Paul Thiebaud Gallery
- Established: 2001
- Location: San Francisco
- Type: Art gallery
- Founder: Paul Thiebaud
- Website: paulthiebaudgallery.com

= Paul Thiebaud Gallery =

The Paul Thiebaud Gallery is an American art gallery located in the North Beach neighborhood of San Francisco, California. Founded in 2001 by art dealer Paul Thiebaud, the gallery specializes in modern and contemporary painting, drawing, printmaking, and sculpture, with an emphasis on artists associated with California.

== History ==
Paul Thiebaud entered the gallery business in 1990 when he became a partner of longtime San Francisco art dealer Charles Campbell. Following the partnership, Campbell’s business was renamed the Campbell-Thiebaud Gallery. In 2001, Thiebaud established the Paul Thiebaud Gallery under his own name.

During its founder’s lifetime, the gallery operated locations in San Francisco and New York City. In addition to exhibiting the work of his father, painter Wayne Thiebaud, Thiebaud presented work by established and lesser-known artists.

Paul Thiebaud died from colorectal cancer in 2010 at the age of 49. The gallery continued operating following his death. Its San Francisco location occupies a two-story building on Chestnut Street in North Beach.

== Artists ==
The gallery has represented or exhibited work by numerous modern and contemporary artists and artists’ estates. Its roster and exhibition history have included Wayne Thiebaud, Manuel Neri, Paul Wonner, William T. Wiley, Peter Voulkos, Carlos Villa, David Fertig, and Giorgio Morandi.

In 2006, the gallery’s New York location presented an exhibition of paintings and drawings by Morandi. Reviewing the exhibition for the Observer, critic Mario Naves described its limited scale—six paintings and two drawings—as particularly suited to Morandi’s restrained work.

The gallery has organized multiple exhibitions devoted to Wayne Thiebaud.
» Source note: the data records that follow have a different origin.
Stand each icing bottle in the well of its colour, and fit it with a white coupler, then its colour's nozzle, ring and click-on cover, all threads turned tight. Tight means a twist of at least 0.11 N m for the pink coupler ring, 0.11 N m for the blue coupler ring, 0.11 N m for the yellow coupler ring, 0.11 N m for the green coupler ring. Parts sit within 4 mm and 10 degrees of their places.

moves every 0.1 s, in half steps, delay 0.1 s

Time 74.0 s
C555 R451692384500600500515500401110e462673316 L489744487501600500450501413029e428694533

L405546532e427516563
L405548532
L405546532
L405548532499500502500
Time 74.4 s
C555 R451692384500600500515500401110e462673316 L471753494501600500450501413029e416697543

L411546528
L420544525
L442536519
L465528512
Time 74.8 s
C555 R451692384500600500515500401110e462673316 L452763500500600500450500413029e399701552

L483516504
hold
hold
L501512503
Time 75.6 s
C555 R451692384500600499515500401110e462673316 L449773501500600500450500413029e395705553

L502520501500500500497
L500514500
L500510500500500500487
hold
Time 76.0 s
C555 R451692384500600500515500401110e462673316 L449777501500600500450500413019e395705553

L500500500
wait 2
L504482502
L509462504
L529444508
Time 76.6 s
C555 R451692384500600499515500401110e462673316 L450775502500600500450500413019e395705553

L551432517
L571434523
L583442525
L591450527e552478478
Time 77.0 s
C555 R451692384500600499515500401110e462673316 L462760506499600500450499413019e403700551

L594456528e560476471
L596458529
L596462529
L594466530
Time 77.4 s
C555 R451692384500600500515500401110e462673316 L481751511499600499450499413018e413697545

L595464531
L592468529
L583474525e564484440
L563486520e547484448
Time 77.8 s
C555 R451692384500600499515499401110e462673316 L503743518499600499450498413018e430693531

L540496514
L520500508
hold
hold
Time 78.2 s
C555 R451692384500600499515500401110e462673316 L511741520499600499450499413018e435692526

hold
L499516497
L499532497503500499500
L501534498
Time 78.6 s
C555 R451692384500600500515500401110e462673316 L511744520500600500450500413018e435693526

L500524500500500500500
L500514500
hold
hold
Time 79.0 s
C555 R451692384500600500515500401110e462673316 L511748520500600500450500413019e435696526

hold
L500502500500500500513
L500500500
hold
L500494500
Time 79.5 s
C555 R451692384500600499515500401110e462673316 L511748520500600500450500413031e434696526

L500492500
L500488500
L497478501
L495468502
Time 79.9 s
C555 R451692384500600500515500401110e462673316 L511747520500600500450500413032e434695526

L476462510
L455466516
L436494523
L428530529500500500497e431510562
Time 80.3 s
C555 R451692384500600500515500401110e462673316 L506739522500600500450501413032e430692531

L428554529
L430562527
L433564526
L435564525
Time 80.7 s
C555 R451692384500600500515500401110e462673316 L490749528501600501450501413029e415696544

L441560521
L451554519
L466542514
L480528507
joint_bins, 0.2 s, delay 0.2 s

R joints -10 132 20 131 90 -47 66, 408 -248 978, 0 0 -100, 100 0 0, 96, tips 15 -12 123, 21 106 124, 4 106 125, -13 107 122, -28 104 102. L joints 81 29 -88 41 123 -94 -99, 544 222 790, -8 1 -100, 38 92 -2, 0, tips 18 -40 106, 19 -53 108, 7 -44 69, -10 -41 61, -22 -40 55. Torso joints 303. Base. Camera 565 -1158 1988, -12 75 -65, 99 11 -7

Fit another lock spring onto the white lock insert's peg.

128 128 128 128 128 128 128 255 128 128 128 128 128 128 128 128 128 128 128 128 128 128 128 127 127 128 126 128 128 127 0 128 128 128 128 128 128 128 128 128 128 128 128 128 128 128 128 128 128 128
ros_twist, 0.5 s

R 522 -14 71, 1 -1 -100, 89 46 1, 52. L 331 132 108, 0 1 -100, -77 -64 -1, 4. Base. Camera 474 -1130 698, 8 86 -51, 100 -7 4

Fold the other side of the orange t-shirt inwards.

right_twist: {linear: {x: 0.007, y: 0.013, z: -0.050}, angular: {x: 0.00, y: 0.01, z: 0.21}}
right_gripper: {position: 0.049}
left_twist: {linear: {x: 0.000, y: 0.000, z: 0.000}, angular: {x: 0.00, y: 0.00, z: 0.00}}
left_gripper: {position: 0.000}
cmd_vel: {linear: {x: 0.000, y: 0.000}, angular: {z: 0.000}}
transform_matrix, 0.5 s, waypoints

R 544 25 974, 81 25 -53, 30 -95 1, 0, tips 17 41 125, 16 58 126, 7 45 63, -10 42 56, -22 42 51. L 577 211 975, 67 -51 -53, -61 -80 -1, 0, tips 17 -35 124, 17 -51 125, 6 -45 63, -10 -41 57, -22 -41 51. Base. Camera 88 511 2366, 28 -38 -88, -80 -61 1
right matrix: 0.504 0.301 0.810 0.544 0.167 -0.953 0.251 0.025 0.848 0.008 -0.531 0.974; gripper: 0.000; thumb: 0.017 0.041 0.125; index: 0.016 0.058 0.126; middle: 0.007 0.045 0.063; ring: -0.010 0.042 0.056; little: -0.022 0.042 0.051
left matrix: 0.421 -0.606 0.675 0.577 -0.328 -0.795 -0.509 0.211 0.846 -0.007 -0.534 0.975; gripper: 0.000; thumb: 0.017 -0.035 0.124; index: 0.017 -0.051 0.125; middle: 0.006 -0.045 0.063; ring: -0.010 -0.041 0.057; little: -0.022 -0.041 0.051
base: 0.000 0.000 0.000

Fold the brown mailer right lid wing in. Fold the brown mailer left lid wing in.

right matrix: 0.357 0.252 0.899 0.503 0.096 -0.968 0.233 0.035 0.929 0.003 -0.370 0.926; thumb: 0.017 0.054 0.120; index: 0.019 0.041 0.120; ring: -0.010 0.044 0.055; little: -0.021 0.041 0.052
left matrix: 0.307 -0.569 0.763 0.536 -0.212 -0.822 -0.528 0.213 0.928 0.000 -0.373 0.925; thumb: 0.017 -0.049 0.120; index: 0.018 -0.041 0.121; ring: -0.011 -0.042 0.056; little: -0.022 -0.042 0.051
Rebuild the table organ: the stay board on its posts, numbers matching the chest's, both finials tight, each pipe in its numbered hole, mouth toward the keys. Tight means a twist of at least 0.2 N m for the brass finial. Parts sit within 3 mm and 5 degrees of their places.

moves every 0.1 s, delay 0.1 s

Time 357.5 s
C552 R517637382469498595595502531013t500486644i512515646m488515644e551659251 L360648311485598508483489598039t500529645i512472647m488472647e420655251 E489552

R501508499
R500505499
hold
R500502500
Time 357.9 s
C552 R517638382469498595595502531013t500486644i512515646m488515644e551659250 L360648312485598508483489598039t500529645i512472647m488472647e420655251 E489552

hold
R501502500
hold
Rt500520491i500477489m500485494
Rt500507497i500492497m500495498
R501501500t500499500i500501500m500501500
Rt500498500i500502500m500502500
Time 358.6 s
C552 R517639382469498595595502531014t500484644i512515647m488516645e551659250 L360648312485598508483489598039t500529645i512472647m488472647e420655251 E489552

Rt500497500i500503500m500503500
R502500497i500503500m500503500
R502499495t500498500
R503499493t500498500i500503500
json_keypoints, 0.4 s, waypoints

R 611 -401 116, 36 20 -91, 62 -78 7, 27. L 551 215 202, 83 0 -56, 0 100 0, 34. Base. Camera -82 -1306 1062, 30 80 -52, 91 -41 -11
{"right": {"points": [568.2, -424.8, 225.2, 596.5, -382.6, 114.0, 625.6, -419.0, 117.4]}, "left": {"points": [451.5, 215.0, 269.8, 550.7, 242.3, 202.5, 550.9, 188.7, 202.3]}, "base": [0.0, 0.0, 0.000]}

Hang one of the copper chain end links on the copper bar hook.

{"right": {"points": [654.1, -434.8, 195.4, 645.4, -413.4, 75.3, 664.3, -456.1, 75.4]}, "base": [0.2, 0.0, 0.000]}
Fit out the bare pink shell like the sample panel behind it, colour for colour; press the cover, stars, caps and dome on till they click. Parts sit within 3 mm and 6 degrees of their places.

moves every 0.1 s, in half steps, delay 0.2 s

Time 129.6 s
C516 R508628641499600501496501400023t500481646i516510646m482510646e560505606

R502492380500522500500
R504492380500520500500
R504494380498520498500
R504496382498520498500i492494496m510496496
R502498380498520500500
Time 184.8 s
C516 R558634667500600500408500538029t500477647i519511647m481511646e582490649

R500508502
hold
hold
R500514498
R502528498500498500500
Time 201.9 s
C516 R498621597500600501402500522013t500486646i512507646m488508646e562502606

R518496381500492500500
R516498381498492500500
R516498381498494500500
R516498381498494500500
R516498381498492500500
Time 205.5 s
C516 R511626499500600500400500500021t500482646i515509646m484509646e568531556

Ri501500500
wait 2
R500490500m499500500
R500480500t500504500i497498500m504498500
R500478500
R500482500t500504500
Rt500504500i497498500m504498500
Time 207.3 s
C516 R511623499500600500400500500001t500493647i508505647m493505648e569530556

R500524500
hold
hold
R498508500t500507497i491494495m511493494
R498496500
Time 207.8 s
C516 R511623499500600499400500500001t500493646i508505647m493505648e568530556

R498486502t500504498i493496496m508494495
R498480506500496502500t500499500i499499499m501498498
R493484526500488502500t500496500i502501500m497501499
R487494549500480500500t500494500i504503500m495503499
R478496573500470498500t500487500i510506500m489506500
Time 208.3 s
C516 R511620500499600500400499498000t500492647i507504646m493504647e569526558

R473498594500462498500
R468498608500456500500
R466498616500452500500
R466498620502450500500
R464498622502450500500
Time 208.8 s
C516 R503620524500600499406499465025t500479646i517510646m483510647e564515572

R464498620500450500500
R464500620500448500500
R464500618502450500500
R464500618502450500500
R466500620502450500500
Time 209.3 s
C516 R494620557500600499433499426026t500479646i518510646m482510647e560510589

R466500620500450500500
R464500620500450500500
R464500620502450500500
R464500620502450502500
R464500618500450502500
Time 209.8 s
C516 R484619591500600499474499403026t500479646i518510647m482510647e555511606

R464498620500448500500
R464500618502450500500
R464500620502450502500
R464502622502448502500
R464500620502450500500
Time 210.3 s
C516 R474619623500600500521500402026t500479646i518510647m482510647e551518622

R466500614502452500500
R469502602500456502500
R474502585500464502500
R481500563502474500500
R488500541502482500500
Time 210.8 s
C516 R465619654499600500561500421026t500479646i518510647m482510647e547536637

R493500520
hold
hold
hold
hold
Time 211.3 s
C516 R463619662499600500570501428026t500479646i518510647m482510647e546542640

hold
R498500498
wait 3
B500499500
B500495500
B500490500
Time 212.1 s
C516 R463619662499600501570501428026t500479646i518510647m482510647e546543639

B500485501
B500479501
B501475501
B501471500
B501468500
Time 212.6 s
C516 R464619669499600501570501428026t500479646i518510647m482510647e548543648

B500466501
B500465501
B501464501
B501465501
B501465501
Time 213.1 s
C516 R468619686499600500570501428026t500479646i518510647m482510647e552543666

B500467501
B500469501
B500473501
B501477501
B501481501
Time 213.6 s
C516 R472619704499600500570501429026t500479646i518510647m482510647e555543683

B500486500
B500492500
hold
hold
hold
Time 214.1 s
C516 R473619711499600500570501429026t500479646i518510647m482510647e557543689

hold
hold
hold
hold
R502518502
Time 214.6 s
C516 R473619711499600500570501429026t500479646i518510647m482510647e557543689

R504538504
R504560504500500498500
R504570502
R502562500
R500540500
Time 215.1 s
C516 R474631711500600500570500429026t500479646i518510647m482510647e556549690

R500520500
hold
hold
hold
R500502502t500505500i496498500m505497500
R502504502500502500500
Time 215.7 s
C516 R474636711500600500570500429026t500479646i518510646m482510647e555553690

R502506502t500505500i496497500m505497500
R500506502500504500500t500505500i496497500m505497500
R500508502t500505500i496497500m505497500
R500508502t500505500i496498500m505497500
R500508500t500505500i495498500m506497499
A 2010 San Francisco presentation brought together his charcoal still lifes and figure drawings. In 2018, the gallery presented Wayne Thiebaud: Monotypes, which assembled prints from the two periods in which the artist worked extensively in that medium, 1977 and 1991. The San Francisco Chronicle reported that it was the first exhibition to bring together all of Thiebaud’s single-impression prints.

The gallery’s broader program has included exhibitions of artists connected to the San Francisco Bay Area and the University of California, Davis. In 2024, the gallery presented Contemporary Asian American Abstraction, a group exhibition reviewed by artist and critic Mark Van Proyen in Squarecylinder. In January 2026, it participated in SF Art Week with three concurrent exhibitions, including a presentation of work by UC Davis faculty members and alumni.